U.N. plans new peacekeeping force for Mali

February 01, 2013 07:53 am | Updated November 16, 2021 10:29 pm IST - UNITED NATIONS

Soldiers patrol the streets of Timbuktu, Mali. U.N. Security Council will consider plans to deploy a new U.N. peacekeeping force to Mali to help pacify the northern part of the West African country. File photo

Soldiers patrol the streets of Timbuktu, Mali. U.N. Security Council will consider plans to deploy a new U.N. peacekeeping force to Mali to help pacify the northern part of the West African country. File photo

The U.N. Security Council will consider plans to deploy a new U.N. peacekeeping force to Mali to help pacify the northern part of the West African country following France’s ejection of hard-line Islamists from the cities there, a senior diplomat said on Thursday.

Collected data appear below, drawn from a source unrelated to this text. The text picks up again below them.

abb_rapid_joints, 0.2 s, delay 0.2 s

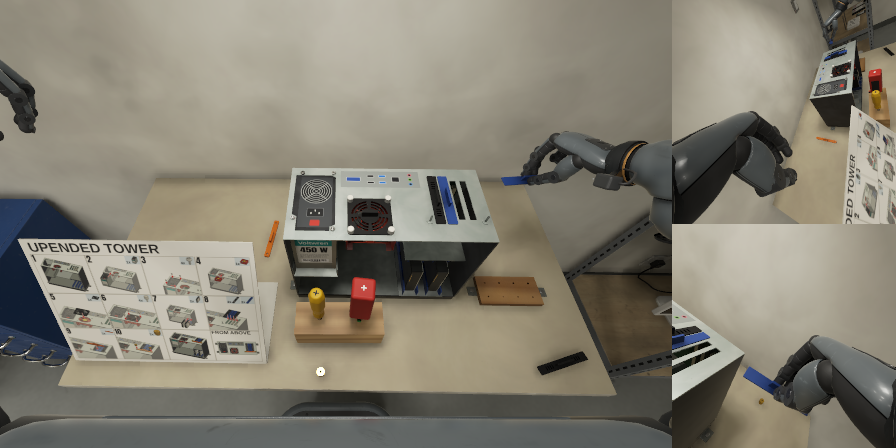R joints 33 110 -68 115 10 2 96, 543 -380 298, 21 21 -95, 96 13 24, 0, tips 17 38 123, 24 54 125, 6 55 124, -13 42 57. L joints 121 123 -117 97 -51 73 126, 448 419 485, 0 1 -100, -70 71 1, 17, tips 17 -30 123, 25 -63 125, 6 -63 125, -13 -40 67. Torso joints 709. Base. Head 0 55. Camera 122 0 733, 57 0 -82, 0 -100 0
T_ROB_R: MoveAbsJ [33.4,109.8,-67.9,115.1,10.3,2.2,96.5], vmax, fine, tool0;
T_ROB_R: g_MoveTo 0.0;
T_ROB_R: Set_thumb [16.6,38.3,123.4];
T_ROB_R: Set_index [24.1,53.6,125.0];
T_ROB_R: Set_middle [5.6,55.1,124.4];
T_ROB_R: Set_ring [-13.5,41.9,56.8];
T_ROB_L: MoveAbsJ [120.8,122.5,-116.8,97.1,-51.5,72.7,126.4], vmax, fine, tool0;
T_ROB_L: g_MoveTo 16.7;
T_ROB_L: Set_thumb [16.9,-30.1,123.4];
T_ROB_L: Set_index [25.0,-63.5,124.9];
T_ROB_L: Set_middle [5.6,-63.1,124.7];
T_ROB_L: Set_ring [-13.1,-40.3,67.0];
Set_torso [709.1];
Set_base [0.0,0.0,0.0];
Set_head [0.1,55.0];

The Security Council last month passed a resolution approving a multinational African force to help stabilize Mali. But with the Islamist forces in retreat, that plan has been overtaken by events on the ground.

Instead, the Security Council will discuss a regular U.N. peacekeeping force for Mali instead, the senior Western diplomat said, speaking on condition of anonymity because the plans were in an early phase of discussion.

The force would probably be composed of 3,000 to 5,000 peacekeepers, the diplomat said.

A U.N. peacekeeping force would be a positive development, French Defense Minister Jean-Yves Le Drian said Thursday on France-Inter radio.

“The evolution announced by the U.N. would be a very positive evolution, and I want this initiative to be carried out,” he said. “France will play its role, of course.”

French troops might still be needed to stay on for a while as a rapid-reaction strike force, with more aggressive duties in comparison to the pacification program assigned to the U.N. peacekeepers, the diplomat said.

The United States, Britain and France favour the U.N. peacekeeping force approach. The change in plans would require a new Security Council resolution.

The peacekeeping plans are being discussed amid allegations from human rights groups that Mali’s army has carried out summary executions and other abuses as they confront the Islamic extremists.

London-based Amnesty International said on Thursday that it had found evidence during a 10-day investigation of atrocities committed by both the Malian army and the Islamic insurgents.

An Amnesty delegation documented that on Jan. 10, on the eve of French intervention, the Malian army arrested and killed more than two dozen civilians, mainly in the northern city of Sevare. Witnesses described how they saw soldiers dump the bodies of several people into a well, Amnesty said.

Last week, a witness told The Associated Press that Malian soldiers killed people accused of ties to radical Islamists at a Sevare bus stop on Jan 10. The soldiers then put the victims in two nearby wells, poured gasoline in and set the bodies ablaze, the witness said.

Amnesty also said that Islamist armed groups have carried out summary executions, five injured Malian soldiers and a civilian in the town of Diabaly between Jan. 14-15. The Islamists have forcibly recruited child soldiers as young as 10-years-old, Amnesty said.

The New York-based Human Rights Watch reported on Thursday evening that Malian government forces summarily executed at least 13 suspected Islamist supporters and forcibly disappeared five others from the garrison town of Sevare and in Konna in January. It said Islamist armed groups in Konna executed at least seven Malian soldiers, five of whom were wounded, and used children as soldiers in combat.